The upside is that something as public as this helps remind people that this is a big problem and can hopefully be a catalyst for positive changes.
From that commit it looks like someone simply didn't follow commit protocol and had the commit reverted because of that.
But if we look at the original https://github.com/joyent/libuv/pull/1015#issuecomment-29538..., we see that that it already had been rejected once, which is, IMO, wrong. After seeing that, it looks like it was right for someone to merge it against protocol.
EDIT: Likewise, I don't think this one commit can be used to make such sweeping generalizations about the node community as the OP is doing. Maybe the commit IS driven by sexism. There is still no evidence that it is the whole community that is responsible and that this is not an isolated incident.
I'm trans -- and that means I've done time as a female developer, and as a male developer.
When I was a guy, I used to laugh in the face of women that complained about things like gendered pronouns in source comments.

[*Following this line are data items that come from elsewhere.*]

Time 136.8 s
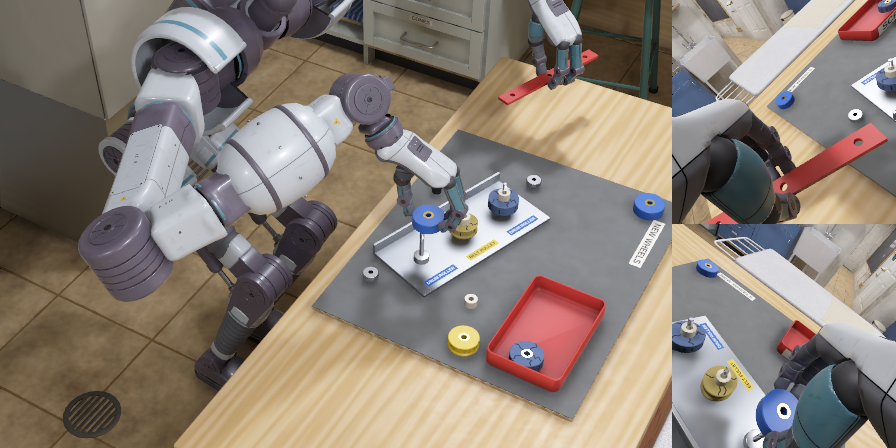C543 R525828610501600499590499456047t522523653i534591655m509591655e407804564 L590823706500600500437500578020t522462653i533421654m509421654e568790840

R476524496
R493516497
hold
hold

Now, with different ears to hear, it has gone from (say) this:
The user needs to know that some data has already been sent, to stop him from sending it twice
To this: The POTENTIALLY-YOU needs to know that some data has already been sent, to stop NOT-POSSIBLY-YOU from sending it twice
It is jarring because while the syntactic form of the sentence remains static, changing the reader alters the semantic form of the sentence to one with an inconsistent grammar. Even more than the (obvious, probably unavoidable) implied suggestion that the typical user is male, it is this post-parse grammatical inconsistency which makes the text itself weirdly difficult to read.Sexism comes in at the level of parsing.
If this doesn't make sense to you, please google 'indexicals' (in the advanced-logic sense) and read what the grey eminences have to say about pronoun resolution in sentential signification.

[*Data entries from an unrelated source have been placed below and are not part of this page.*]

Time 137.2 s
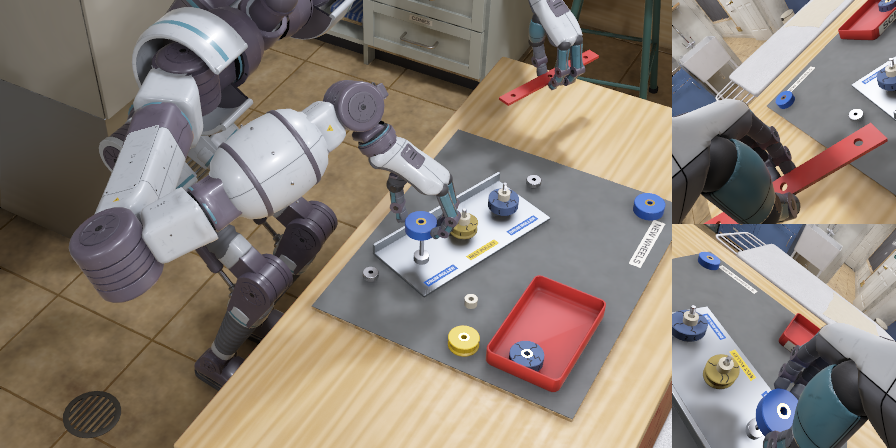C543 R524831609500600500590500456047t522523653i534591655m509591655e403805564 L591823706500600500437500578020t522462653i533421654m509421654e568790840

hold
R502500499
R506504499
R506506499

I've had nothing but trouble with the node.js community from the get go, including isaac. This whole donate hardware so we can run our crappy npm repository also rubbed me the wrong way. https://news.ycombinator.com/item?id=6802203 Bnoordhuis needs to be cut loose. You can't have poisonous people like this in charge of a project and expect to accomplish anything. Sounds like they all need to grow the heck up.
Edit: Just reading that entire github thread makes me want to throw up. http://img51.imageshack.us/img51/2838/spfart3vo.jpg
This is not news, this is just jumping on the "male-dominated industry" bandwagon.

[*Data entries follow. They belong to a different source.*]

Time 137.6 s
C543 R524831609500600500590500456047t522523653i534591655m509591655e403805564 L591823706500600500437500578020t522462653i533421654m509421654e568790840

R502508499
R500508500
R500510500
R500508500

I get it: tech is mostly composed of white males. I don't have to be reminded of this every day. I, like many others wish this wouldn't be the case, but posting bitchy articles every day won't solve it.
One commit rejection does not represent the whole "Node community", stop labelling a large group of people based on actions of single individuals.
Instead of wasting time writing posts like this, go and tell women how awesome the tech industry is and get them to be excited about it and help them.
And if by chance you do happen to spot sexist individuals, call them out individually and don't label everyone in the community sexist.
Especially if someone's commit is only about that and it only corrects one persons comments over something they feel is a casual happenstance.
A social test I would put for this, would you feel absolutely comfortable about making a commit just about this one thing at work as a non-senior developer? Would you do this in person too? Probably not, because you know it's a socially antagonistic thing to do.